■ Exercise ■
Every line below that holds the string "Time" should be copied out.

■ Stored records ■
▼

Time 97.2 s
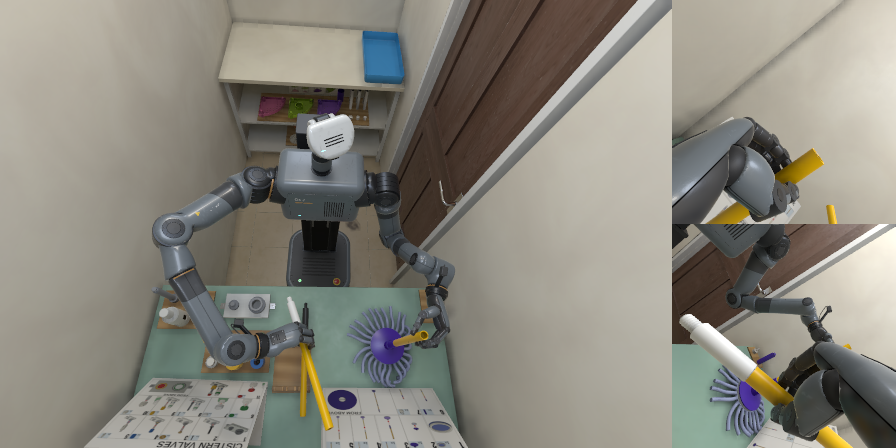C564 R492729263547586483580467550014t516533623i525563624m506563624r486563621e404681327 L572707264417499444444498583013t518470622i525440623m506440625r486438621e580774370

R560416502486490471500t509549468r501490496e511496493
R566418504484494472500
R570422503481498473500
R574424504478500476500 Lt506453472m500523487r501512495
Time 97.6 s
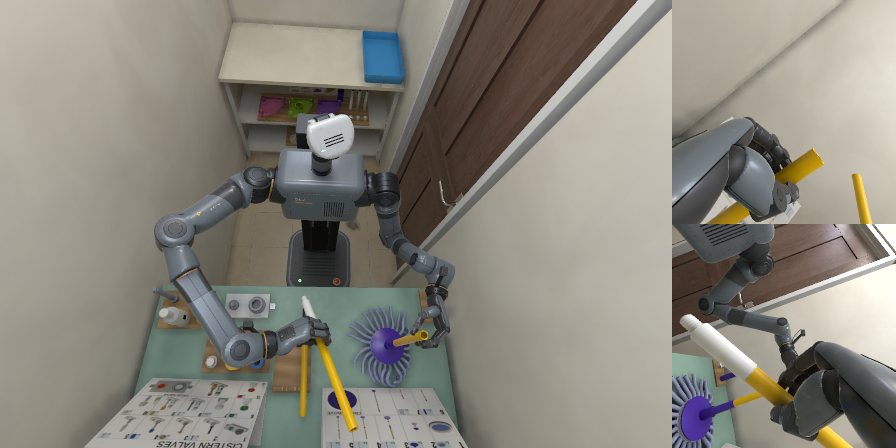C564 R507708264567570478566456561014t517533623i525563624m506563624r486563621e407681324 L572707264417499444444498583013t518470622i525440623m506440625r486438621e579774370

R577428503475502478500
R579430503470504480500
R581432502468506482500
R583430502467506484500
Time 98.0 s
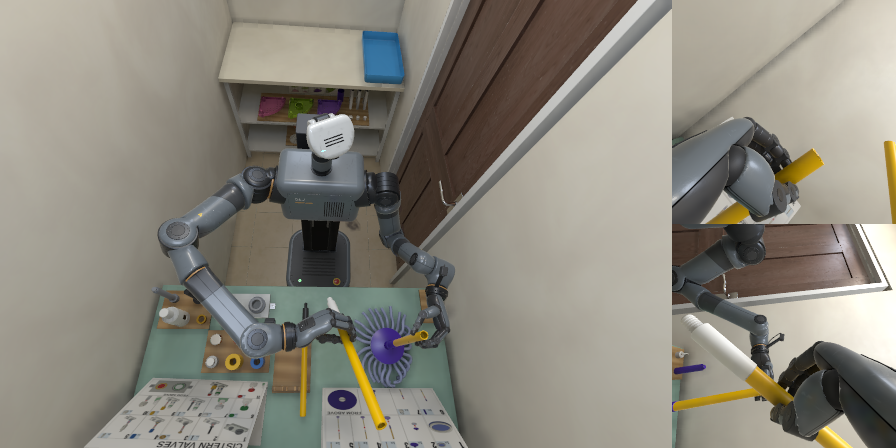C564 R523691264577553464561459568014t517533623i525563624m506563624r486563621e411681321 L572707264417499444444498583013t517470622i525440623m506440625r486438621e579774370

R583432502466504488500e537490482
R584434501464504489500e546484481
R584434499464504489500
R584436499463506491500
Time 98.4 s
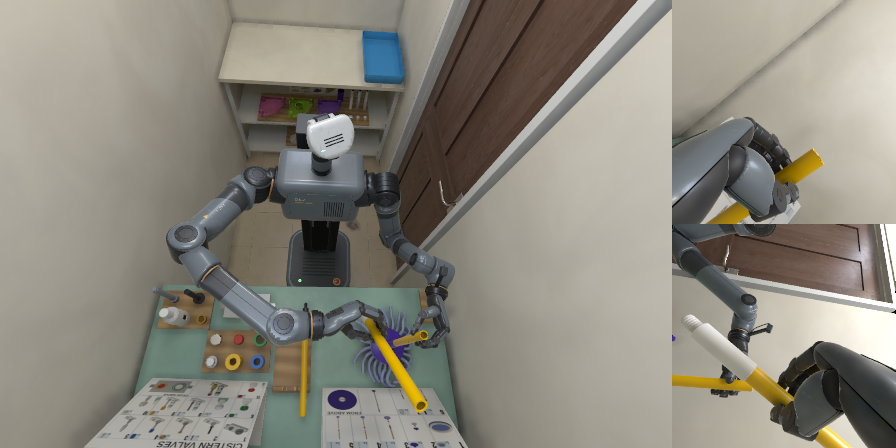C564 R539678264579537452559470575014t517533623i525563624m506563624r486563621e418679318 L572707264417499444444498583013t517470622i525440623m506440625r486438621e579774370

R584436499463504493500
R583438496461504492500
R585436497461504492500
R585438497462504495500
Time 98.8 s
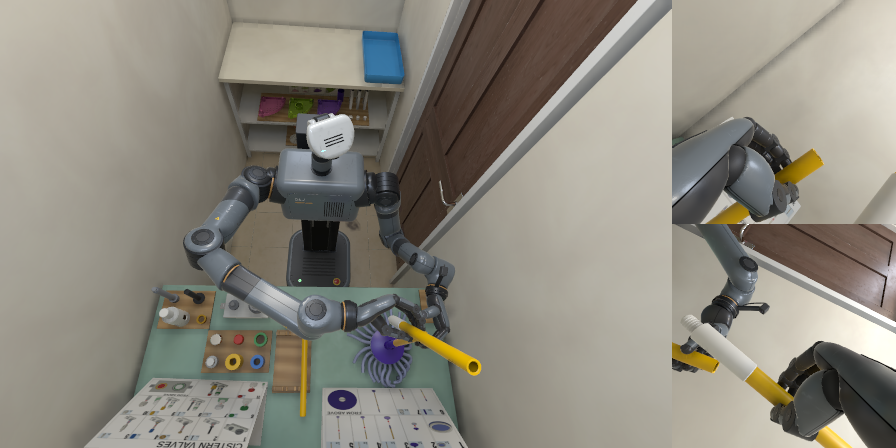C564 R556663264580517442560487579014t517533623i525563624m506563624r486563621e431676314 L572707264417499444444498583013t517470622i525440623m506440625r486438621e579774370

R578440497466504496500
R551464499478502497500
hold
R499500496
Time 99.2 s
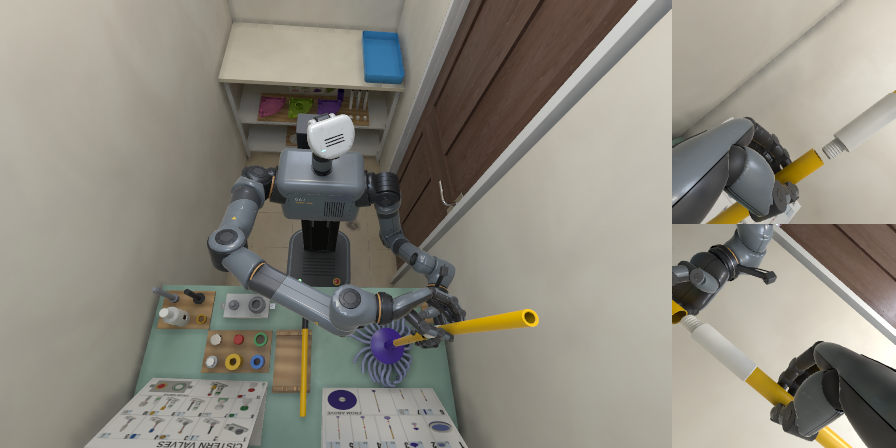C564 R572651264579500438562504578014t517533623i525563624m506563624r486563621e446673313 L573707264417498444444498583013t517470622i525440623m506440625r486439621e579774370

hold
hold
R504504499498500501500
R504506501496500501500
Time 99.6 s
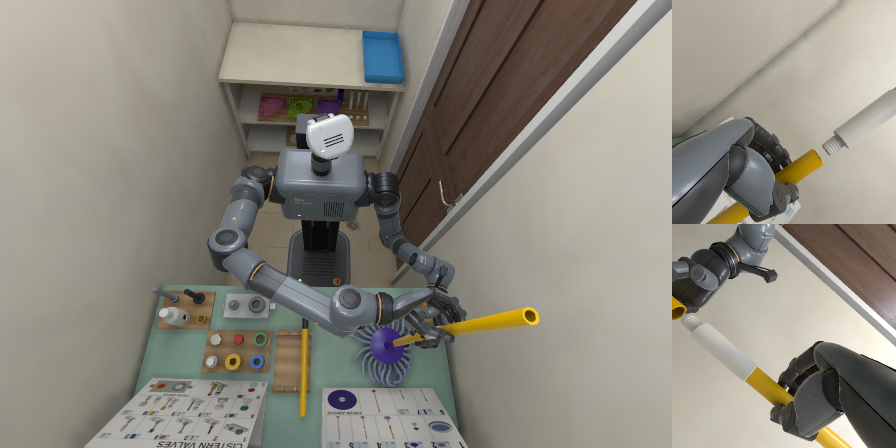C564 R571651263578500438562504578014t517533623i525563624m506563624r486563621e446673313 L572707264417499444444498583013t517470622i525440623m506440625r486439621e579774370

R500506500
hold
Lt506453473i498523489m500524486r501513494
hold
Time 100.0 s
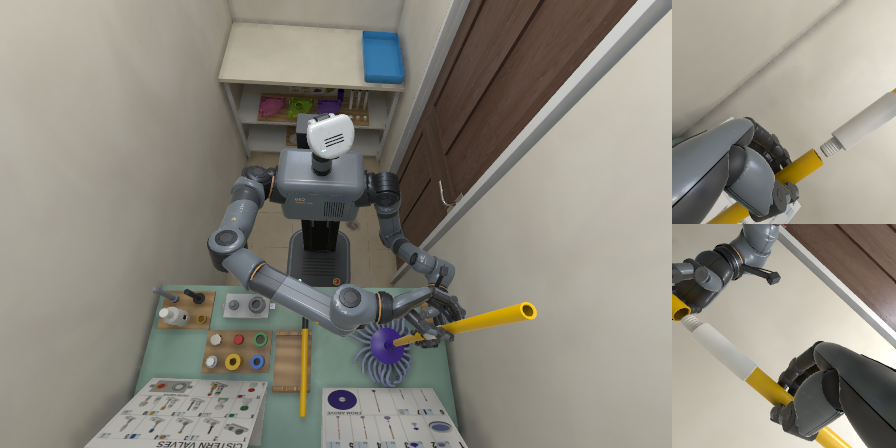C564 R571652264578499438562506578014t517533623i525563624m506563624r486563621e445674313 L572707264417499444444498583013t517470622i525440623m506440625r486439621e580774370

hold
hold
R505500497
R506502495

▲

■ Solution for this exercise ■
Time 97.2 s
Time 97.6 s
Time 98.0 s
Time 98.4 s
Time 98.8 s
Time 99.2 s
Time 99.6 s
Time 100.0 s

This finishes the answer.